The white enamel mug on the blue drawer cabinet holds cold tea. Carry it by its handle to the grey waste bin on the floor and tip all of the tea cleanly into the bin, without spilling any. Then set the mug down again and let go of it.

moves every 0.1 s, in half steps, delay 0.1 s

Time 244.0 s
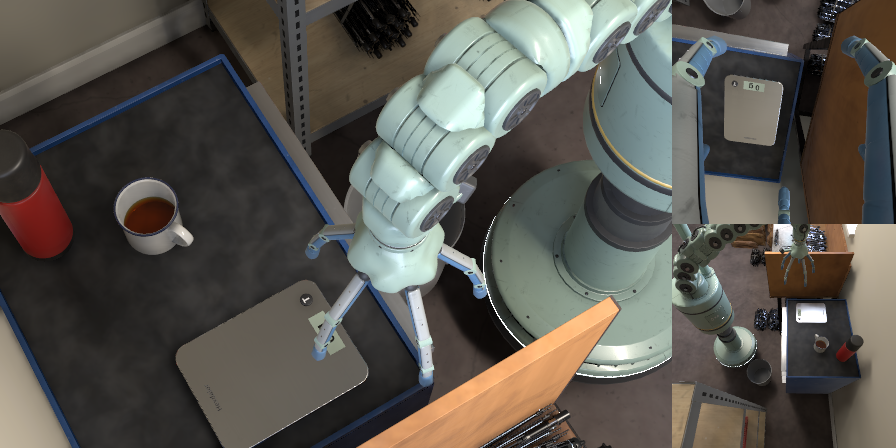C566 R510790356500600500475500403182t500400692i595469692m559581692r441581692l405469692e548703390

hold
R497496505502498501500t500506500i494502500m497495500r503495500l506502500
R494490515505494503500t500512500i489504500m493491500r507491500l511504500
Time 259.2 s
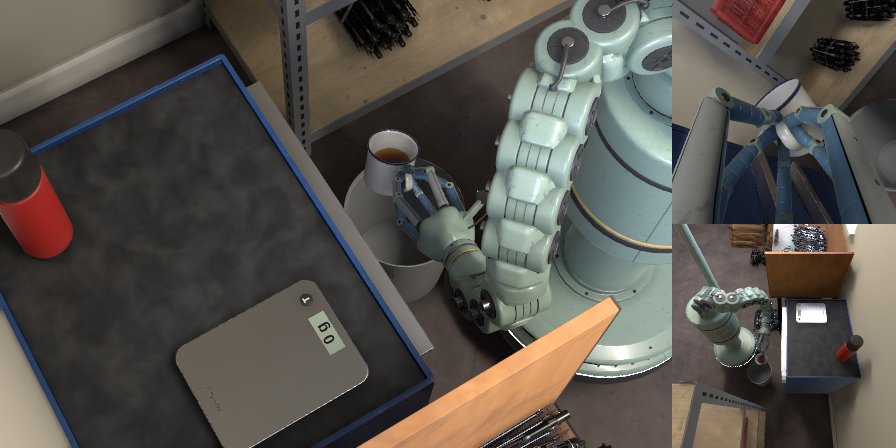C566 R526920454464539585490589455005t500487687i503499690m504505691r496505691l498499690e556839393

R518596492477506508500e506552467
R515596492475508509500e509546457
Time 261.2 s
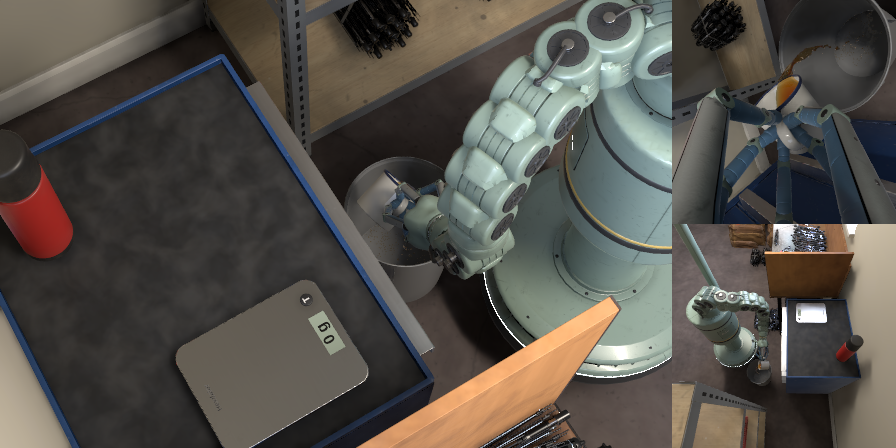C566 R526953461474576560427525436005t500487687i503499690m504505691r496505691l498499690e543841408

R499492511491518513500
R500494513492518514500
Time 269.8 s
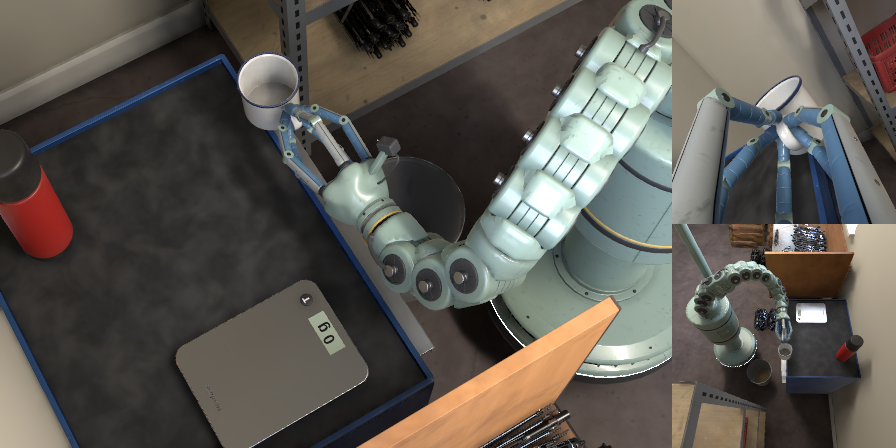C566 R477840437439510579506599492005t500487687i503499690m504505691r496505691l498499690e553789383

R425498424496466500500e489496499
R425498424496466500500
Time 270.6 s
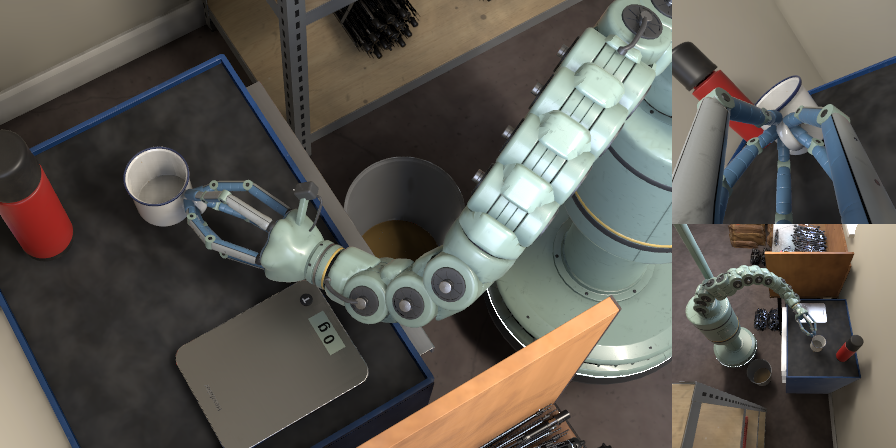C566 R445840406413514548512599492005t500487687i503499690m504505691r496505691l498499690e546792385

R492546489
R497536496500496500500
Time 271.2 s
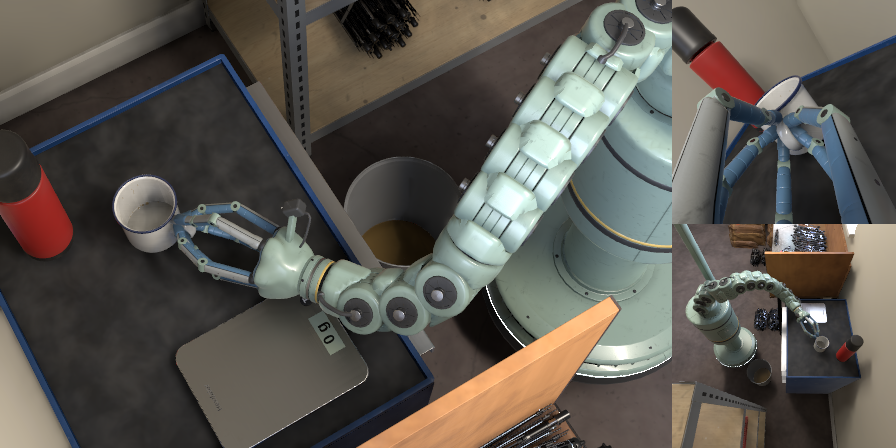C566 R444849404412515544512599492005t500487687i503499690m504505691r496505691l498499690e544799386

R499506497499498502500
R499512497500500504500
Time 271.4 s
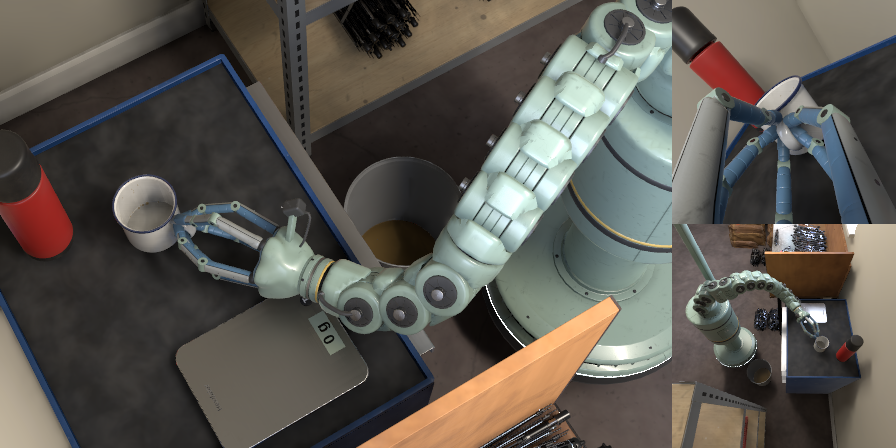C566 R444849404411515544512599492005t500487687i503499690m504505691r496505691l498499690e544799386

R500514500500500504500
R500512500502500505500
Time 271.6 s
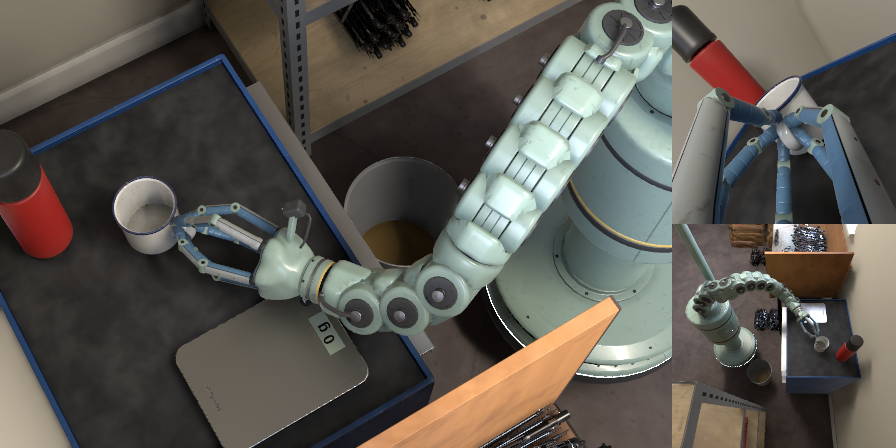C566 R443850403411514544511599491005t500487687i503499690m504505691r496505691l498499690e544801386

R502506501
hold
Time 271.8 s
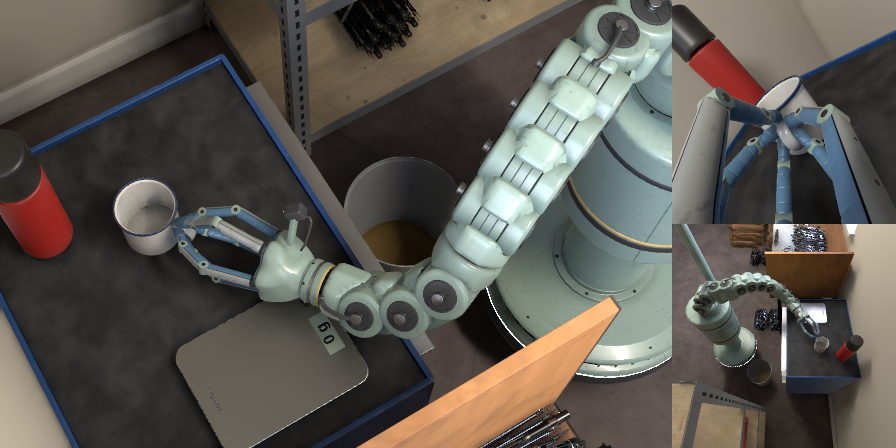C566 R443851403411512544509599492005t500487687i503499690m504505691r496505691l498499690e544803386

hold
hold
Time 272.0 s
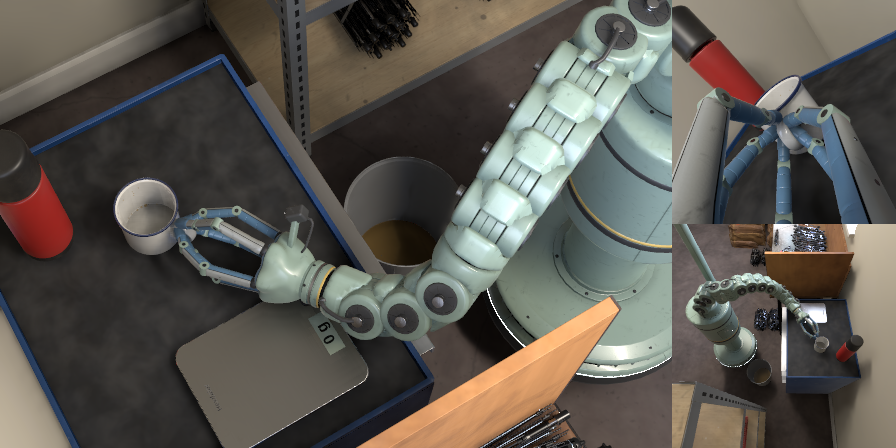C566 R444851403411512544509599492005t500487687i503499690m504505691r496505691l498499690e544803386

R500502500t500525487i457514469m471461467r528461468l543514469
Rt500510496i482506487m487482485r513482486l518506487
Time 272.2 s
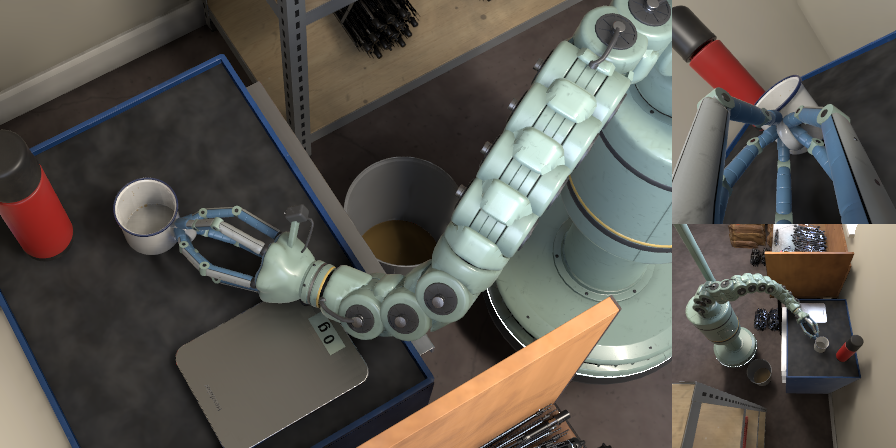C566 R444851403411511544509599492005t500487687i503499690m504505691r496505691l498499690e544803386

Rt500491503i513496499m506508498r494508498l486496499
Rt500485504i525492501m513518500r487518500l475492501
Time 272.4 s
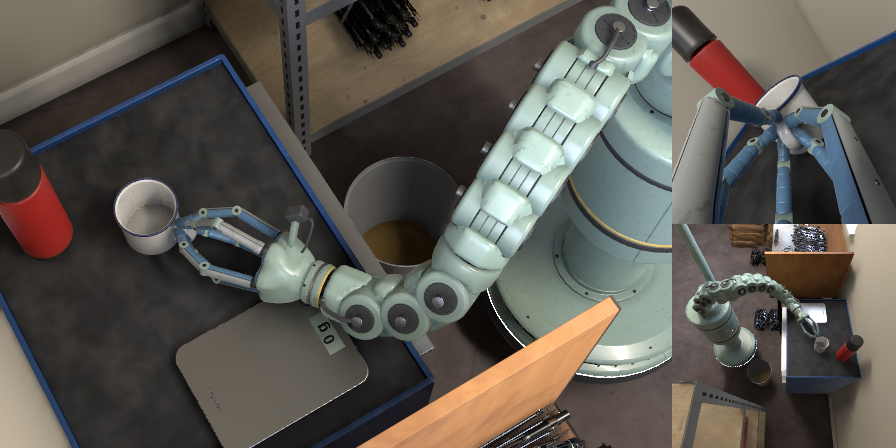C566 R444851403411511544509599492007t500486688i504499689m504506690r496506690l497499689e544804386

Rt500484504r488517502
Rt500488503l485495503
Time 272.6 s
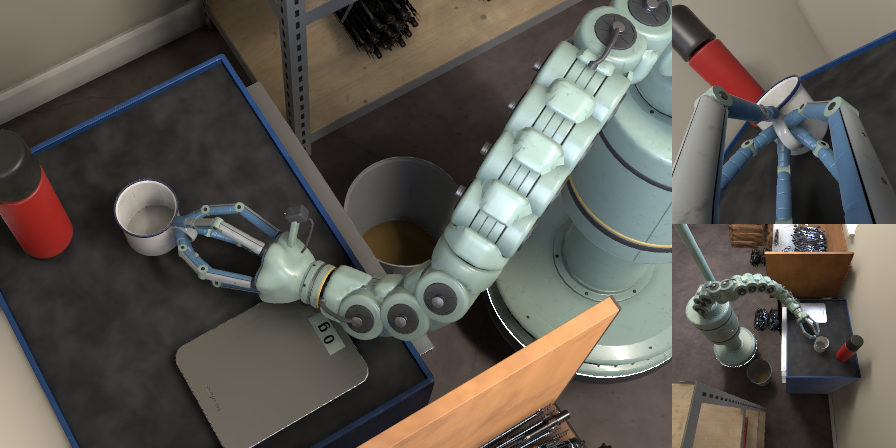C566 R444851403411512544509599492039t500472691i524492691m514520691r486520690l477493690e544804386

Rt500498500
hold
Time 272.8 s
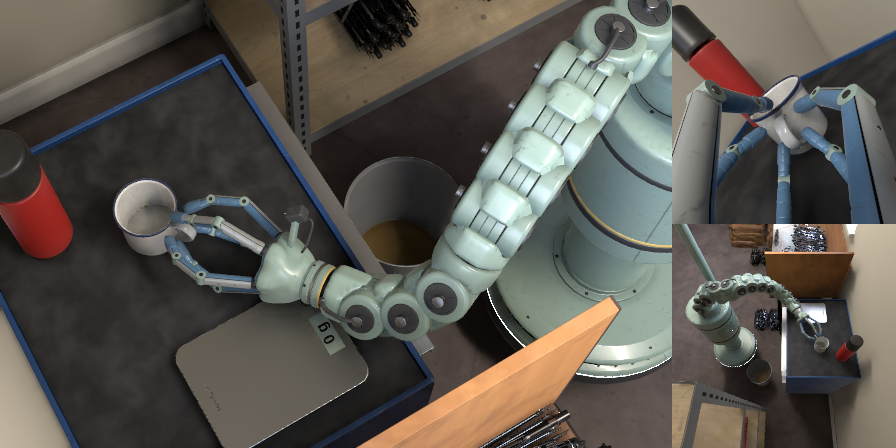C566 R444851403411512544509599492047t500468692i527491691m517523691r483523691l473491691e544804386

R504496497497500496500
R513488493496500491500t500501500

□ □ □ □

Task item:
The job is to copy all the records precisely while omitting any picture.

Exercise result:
The white enamel mug on the blue drawer cabinet holds cold tea. Carry it by its handle to the grey waste bin on the floor and tip all of the tea cleanly into the bin, without spilling any. Then set the mug down again and let go of it.

moves every 0.1 s, in half steps, delay 0.1 s

Time 244.0 s
C566 R510790356500600500475500403182t500400692i595469692m559581692r441581692l405469692e548703390

hold
R497496505502498501500t500506500i494502500m497495500r503495500l506502500
R494490515505494503500t500512500i489504500m493491500r507491500l511504500
Time 259.2 s
C566 R526920454464539585490589455005t500487687i503499690m504505691r496505691l498499690e556839393

R518596492477506508500e506552467
R515596492475508509500e509546457
Time 261.2 s
C566 R526953461474576560427525436005t500487687i503499690m504505691r496505691l498499690e543841408

R499492511491518513500
R500494513492518514500
Time 269.8 s
C566 R477840437439510579506599492005t500487687i503499690m504505691r496505691l498499690e553789383

R425498424496466500500e489496499
R425498424496466500500
Time 270.6 s
C566 R445840406413514548512599492005t500487687i503499690m504505691r496505691l498499690e546792385

R492546489
R497536496500496500500
Time 271.2 s
C566 R444849404412515544512599492005t500487687i503499690m504505691r496505691l498499690e544799386

R499506497499498502500
R499512497500500504500
Time 271.4 s
C566 R444849404411515544512599492005t500487687i503499690m504505691r496505691l498499690e544799386

R500514500500500504500
R500512500502500505500
Time 271.6 s
C566 R443850403411514544511599491005t500487687i503499690m504505691r496505691l498499690e544801386

R502506501
hold
Time 271.8 s
C566 R443851403411512544509599492005t500487687i503499690m504505691r496505691l498499690e544803386

hold
hold
Time 272.0 s
C566 R444851403411512544509599492005t500487687i503499690m504505691r496505691l498499690e544803386

R500502500t500525487i457514469m471461467r528461468l543514469
Rt500510496i482506487m487482485r513482486l518506487
Time 272.2 s
C566 R444851403411511544509599492005t500487687i503499690m504505691r496505691l498499690e544803386

Rt500491503i513496499m506508498r494508498l486496499
Rt500485504i525492501m513518500r487518500l475492501
Time 272.4 s
C566 R444851403411511544509599492007t500486688i504499689m504506690r496506690l497499689e544804386

Rt500484504r488517502
Rt500488503l485495503
Time 272.6 s
C566 R444851403411512544509599492039t500472691i524492691m514520691r486520690l477493690e544804386

Rt500498500
hold
Time 272.8 s
C566 R444851403411512544509599492047t500468692i527491691m517523691r483523691l473491691e544804386

R504496497497500496500
R513488493496500491500t500501500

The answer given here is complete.